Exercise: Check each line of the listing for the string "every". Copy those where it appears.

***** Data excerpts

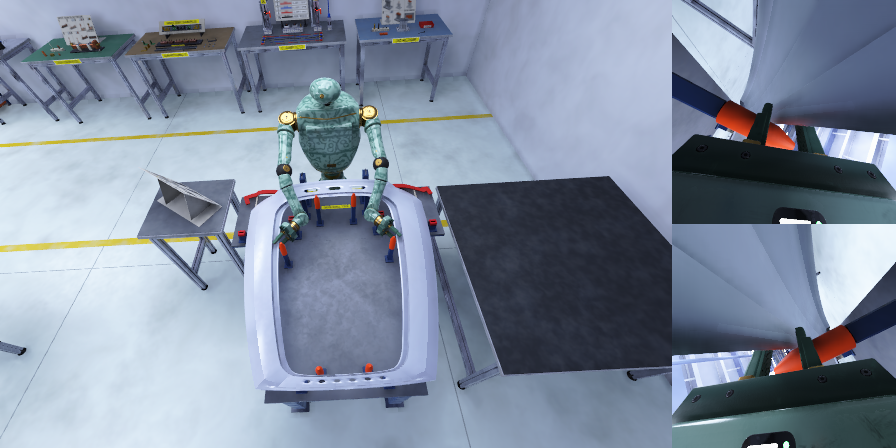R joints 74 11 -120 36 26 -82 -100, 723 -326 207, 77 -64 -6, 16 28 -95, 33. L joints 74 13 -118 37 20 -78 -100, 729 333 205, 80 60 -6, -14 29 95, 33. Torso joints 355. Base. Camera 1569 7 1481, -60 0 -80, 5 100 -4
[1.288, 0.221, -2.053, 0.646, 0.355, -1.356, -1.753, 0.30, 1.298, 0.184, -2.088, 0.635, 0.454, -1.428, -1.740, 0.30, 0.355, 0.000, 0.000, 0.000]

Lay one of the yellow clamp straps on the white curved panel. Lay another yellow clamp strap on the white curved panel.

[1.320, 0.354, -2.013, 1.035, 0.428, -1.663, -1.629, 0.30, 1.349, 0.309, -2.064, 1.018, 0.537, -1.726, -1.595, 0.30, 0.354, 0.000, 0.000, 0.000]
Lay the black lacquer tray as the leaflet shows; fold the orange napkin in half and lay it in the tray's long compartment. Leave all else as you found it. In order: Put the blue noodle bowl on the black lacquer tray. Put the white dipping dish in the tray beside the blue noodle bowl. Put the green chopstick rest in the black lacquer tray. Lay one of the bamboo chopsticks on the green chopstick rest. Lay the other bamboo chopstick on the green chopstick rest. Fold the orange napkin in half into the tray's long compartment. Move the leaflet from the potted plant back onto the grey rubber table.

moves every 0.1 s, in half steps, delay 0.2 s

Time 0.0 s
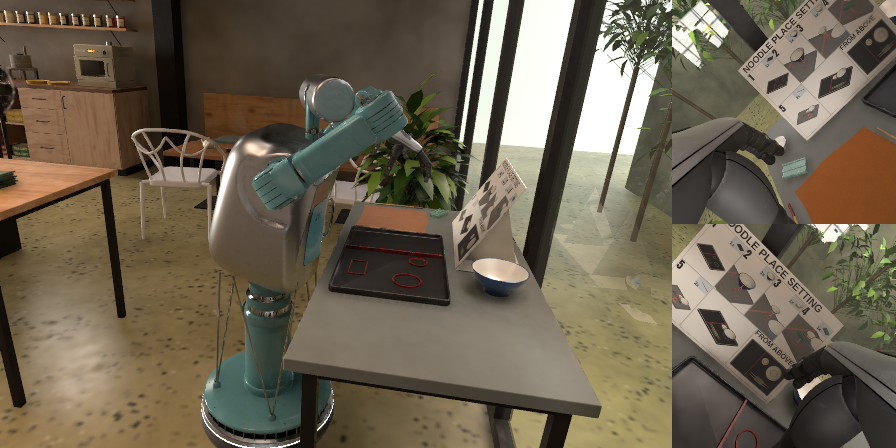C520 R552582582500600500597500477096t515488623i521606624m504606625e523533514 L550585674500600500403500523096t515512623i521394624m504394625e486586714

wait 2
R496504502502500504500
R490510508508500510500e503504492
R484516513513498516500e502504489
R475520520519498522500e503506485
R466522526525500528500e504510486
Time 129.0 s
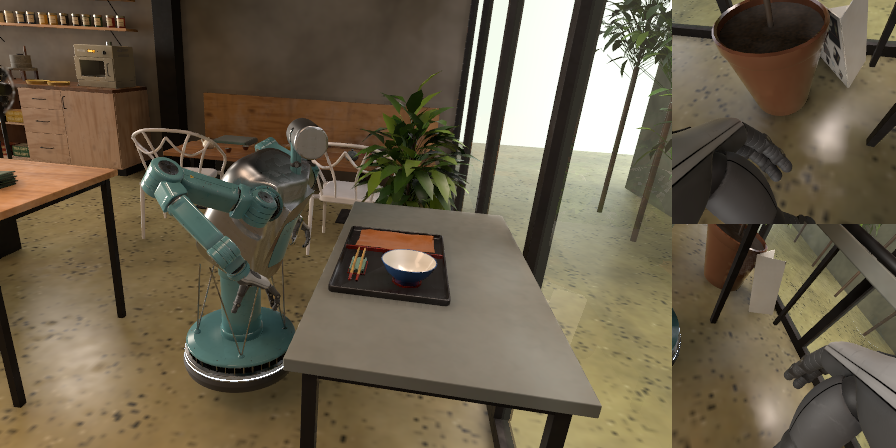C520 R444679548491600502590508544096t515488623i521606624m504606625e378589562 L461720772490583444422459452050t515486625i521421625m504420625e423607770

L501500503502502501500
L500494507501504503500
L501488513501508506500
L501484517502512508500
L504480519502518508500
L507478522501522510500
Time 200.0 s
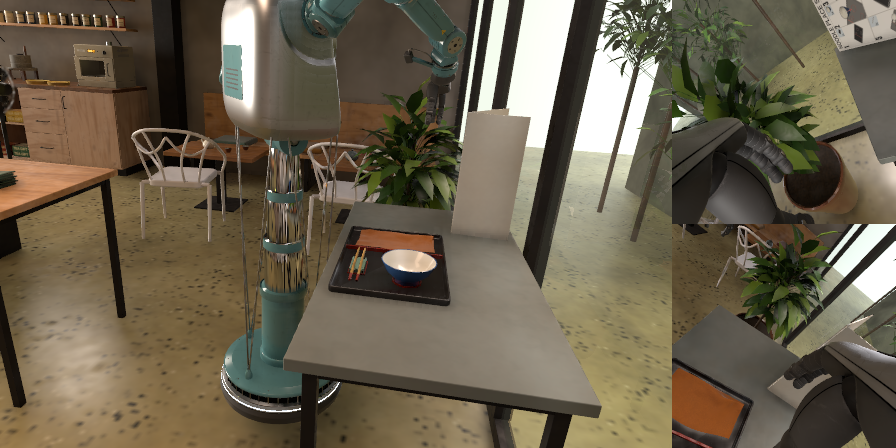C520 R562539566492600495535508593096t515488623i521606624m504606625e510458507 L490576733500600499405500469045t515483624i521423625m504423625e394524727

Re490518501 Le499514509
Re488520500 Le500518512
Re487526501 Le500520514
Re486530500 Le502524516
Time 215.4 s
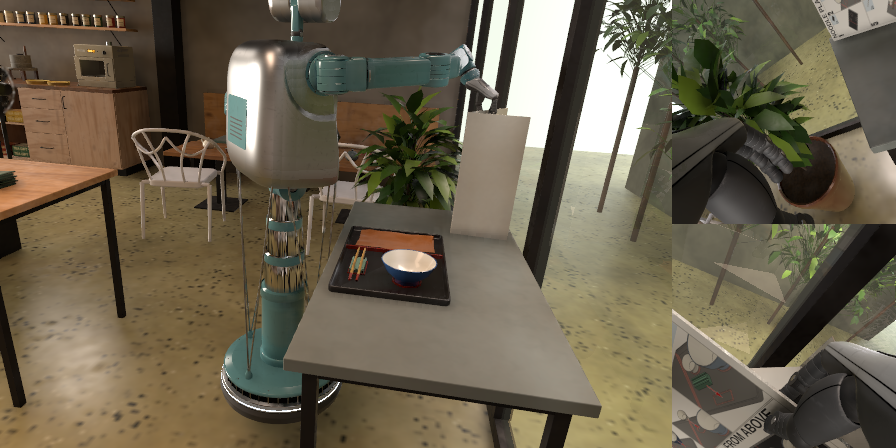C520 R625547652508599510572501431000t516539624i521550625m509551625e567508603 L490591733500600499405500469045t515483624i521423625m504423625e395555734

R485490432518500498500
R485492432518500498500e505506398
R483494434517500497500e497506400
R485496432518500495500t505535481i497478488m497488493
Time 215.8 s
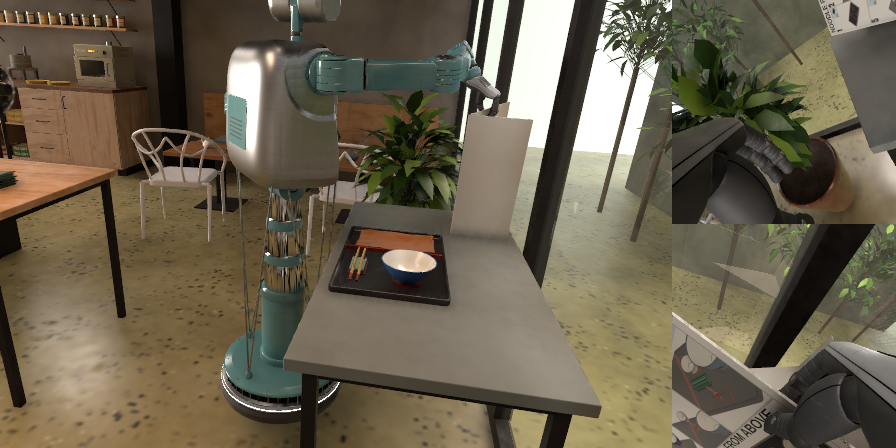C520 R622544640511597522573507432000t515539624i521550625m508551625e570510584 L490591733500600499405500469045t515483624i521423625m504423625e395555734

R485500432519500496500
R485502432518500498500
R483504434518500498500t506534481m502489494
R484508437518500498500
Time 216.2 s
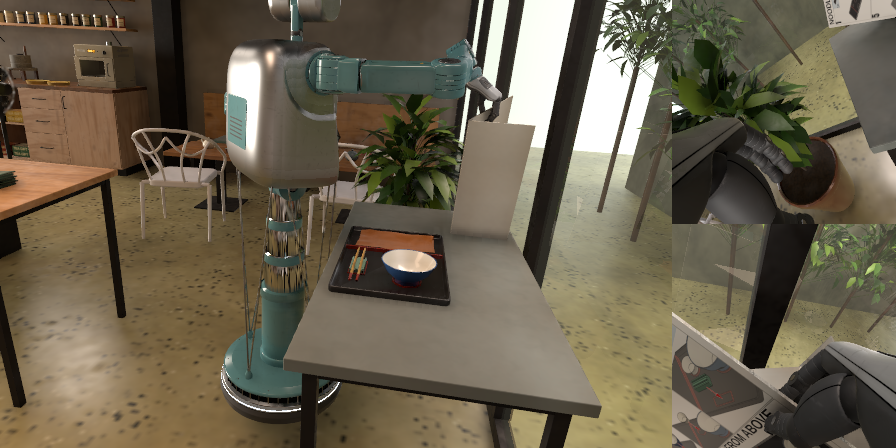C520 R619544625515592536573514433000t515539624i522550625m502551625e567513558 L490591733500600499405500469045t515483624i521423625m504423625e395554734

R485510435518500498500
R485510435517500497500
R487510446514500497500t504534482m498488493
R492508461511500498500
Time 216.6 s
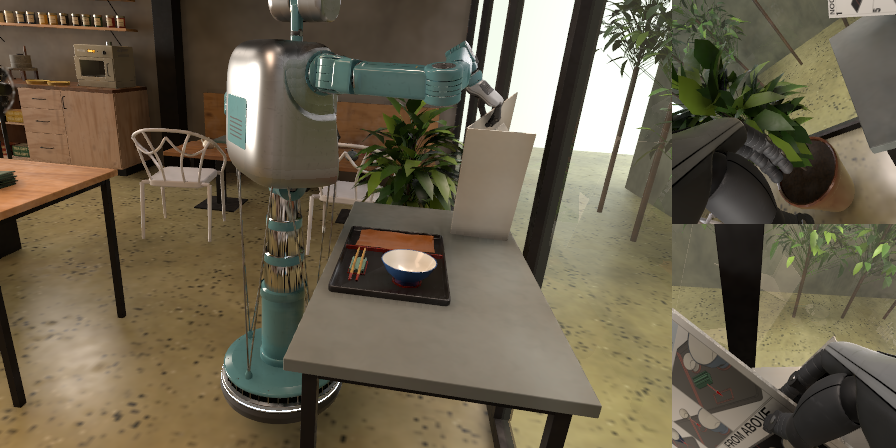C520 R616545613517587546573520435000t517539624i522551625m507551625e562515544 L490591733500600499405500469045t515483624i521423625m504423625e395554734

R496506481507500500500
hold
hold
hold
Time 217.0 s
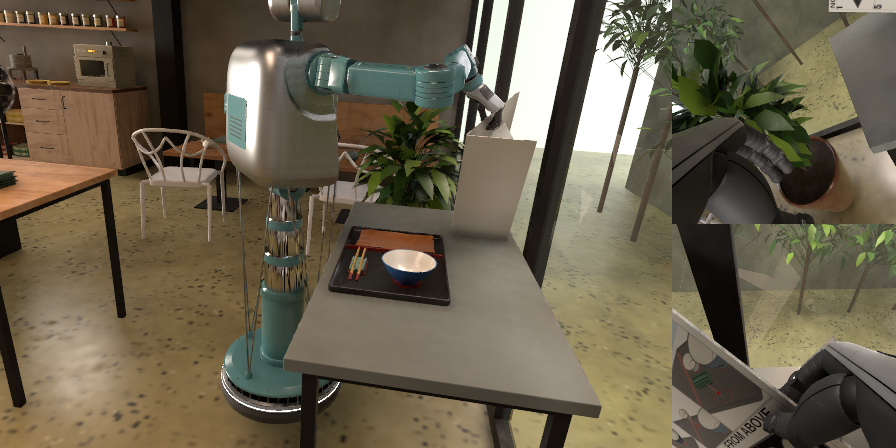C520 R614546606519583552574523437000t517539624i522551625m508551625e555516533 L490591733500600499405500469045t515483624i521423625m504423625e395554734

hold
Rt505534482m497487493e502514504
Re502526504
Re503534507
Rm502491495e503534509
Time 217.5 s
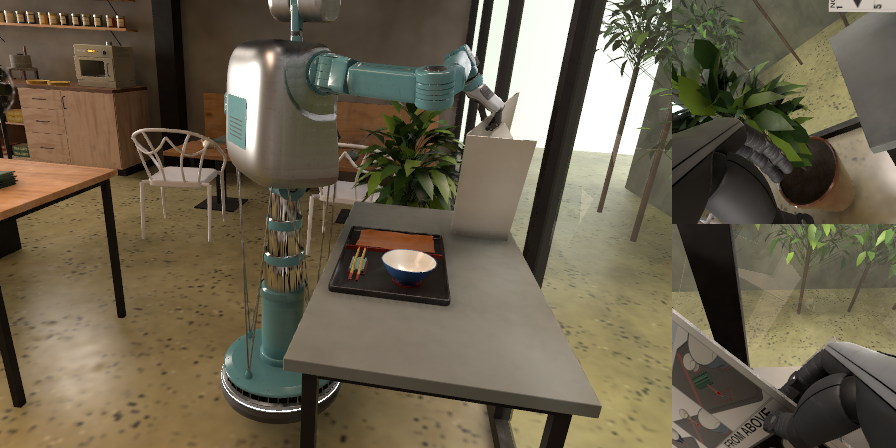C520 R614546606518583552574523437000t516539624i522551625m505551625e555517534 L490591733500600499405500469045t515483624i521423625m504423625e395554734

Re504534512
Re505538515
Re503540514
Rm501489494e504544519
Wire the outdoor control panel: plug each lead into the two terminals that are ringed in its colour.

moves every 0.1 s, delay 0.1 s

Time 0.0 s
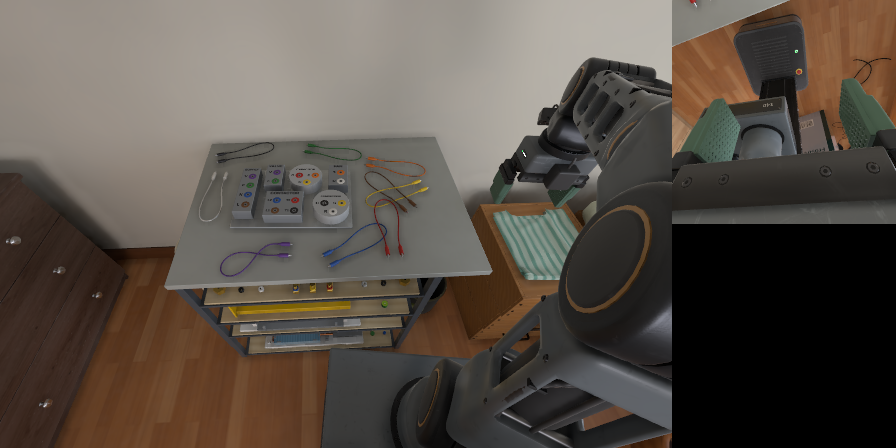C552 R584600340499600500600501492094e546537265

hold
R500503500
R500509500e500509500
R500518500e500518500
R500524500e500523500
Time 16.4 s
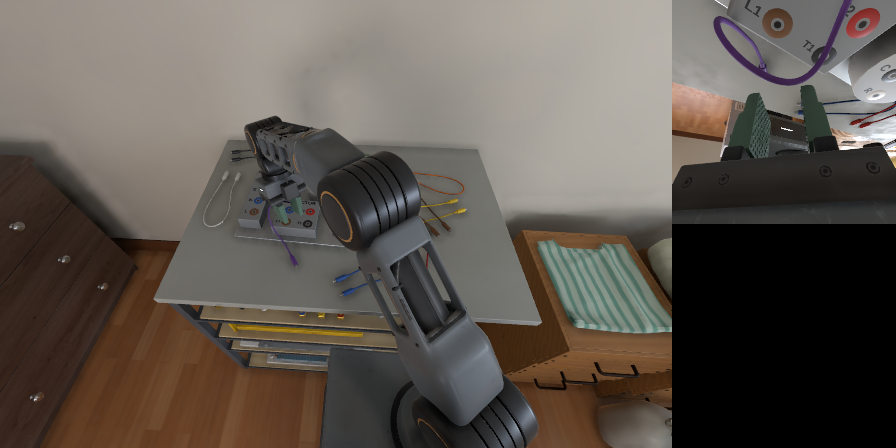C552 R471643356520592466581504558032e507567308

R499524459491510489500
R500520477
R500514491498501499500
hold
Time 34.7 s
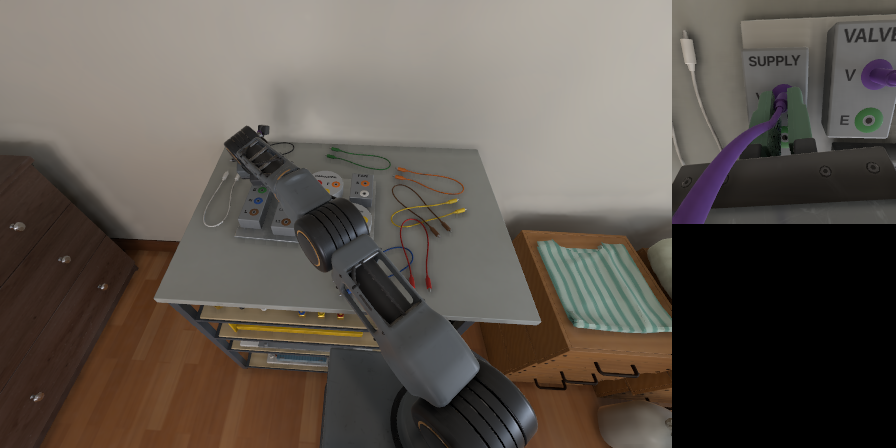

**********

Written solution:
moves every 0.1 s, in half steps, delay 0.2 s
moves every 0.1 s, delay 0.1 s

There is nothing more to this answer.